How Could the Turtle System Be Used Today?

Although the principles underpinning the turtle systems remain valid for trading today, some tweaking of the original criteria and parameter levels would be worth exploring.

Entry Modifications:

Requiring confirmation from trend filters, such as price being above the 200 EMA or RSI values above 55, or perhaps looking for confirmation on larger timeframes, could reduce false signals and improve win rates.Additional volume filters, including relative volume, OBV, and average volume, may add value to decision-makingIncorporating indicators developed since the turtle experiment, such as other variations of the ATR and RSI, Bollinger bands, and Keltner channels, may be worth consideration for the confluence of the basic trend following structure.

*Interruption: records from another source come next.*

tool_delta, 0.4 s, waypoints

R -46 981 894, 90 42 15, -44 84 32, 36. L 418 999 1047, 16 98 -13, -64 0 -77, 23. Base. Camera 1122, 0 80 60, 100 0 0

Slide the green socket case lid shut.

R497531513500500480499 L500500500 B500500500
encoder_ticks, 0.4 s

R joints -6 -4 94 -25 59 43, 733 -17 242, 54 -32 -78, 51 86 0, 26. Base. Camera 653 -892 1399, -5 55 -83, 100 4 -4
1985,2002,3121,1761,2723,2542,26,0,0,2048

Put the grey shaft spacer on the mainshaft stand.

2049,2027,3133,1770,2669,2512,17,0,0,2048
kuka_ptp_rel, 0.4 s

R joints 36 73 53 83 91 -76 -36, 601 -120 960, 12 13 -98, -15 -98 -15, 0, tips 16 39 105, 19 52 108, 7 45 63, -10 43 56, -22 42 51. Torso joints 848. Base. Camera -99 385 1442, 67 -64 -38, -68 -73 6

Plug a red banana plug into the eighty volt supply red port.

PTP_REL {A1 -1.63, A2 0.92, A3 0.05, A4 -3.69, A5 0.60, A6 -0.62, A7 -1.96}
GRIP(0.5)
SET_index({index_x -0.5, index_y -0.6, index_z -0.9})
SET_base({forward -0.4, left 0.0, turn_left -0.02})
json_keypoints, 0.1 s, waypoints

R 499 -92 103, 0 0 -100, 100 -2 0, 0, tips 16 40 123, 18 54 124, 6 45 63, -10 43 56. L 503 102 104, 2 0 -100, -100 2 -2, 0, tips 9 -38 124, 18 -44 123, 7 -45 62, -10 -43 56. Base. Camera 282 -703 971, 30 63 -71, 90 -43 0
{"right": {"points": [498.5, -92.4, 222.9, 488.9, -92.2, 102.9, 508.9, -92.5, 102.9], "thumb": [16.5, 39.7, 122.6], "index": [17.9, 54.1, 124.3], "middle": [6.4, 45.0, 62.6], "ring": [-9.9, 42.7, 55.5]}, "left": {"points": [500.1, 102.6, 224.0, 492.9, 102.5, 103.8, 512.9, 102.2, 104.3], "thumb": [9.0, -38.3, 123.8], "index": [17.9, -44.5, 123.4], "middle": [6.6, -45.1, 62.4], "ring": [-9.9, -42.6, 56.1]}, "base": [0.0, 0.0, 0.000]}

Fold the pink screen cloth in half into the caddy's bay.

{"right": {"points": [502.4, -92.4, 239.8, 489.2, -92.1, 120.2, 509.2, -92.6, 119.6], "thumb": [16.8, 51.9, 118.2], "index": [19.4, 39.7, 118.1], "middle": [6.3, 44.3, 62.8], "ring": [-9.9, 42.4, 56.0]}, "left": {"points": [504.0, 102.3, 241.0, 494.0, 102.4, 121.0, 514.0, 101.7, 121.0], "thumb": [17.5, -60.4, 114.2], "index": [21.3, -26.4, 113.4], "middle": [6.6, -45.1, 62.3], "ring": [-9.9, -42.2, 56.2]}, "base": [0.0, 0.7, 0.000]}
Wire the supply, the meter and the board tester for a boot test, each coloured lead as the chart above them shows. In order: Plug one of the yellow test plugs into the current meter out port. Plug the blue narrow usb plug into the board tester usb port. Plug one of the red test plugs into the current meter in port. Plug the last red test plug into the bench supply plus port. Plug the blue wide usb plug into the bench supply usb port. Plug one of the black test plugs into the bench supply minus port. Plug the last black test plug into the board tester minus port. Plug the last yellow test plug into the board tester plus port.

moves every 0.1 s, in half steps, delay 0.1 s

Exit and Risk Enhancements:

In the turtles experiment, the ATR was static once the initial trade was entered; the N value remained fixed for that position and all subsequent accumulated positions. Arguably a dynamic ATR instead of a fixed level may be worth consideration to adjust to changing volatility over time.This especially makes sense if you are considering adding additional confluence from other indicators for the initial position.

Trade Like a Turtle

Using the original Turtle approach could be considered a checklist for good practice. Especially when it comes to rule-based system designs, risk management, emotional discipline in execution, and equal attention to entry, accumulation, and exit.Consider testing a “Turtle-inspired” strategy using current instruments and enhanced filters before taking it live. The spirit of the Turtle experiment lives on not just in its rules, but in the key message that trading can be taught. You can learn it, but success depends on sticking to a well-thought-out plan and adhering to the golden rules of trading that still apply today.